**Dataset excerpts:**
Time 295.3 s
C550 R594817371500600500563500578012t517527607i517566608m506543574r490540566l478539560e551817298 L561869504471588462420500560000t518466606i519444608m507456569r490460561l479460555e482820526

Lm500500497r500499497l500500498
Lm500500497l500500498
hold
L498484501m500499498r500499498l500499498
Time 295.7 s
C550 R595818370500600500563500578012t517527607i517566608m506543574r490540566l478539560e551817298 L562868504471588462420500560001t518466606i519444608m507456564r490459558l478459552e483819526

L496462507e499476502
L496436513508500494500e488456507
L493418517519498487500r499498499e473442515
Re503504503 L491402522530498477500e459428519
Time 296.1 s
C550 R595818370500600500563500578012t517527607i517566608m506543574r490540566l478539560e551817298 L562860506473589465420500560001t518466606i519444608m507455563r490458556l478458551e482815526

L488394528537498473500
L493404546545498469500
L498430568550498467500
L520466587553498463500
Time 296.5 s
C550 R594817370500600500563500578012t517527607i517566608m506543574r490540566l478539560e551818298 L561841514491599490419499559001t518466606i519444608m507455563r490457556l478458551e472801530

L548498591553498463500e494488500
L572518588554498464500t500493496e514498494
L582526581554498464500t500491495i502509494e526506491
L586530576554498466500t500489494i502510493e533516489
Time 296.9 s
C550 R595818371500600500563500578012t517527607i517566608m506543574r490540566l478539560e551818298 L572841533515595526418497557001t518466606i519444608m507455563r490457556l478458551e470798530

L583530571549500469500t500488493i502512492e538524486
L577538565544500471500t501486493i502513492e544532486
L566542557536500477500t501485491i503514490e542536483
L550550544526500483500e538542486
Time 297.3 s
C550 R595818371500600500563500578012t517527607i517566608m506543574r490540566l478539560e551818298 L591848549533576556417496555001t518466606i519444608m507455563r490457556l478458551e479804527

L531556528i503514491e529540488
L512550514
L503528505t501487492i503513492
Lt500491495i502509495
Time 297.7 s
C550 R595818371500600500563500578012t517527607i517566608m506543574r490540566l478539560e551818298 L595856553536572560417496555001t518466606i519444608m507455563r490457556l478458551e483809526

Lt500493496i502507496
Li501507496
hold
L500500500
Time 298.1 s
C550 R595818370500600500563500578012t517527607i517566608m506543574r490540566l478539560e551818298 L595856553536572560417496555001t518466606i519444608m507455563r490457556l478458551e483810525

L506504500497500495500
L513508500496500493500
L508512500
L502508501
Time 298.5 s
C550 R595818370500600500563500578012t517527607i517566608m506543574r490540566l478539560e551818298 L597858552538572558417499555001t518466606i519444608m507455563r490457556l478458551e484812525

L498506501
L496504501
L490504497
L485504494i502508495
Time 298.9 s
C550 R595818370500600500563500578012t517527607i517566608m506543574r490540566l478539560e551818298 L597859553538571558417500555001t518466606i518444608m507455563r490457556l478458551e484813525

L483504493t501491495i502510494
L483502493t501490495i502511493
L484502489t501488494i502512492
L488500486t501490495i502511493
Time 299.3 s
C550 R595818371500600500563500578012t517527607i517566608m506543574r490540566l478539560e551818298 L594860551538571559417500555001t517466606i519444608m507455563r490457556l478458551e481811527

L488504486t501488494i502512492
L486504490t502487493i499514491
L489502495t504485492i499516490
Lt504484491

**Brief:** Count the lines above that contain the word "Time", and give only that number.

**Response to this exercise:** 11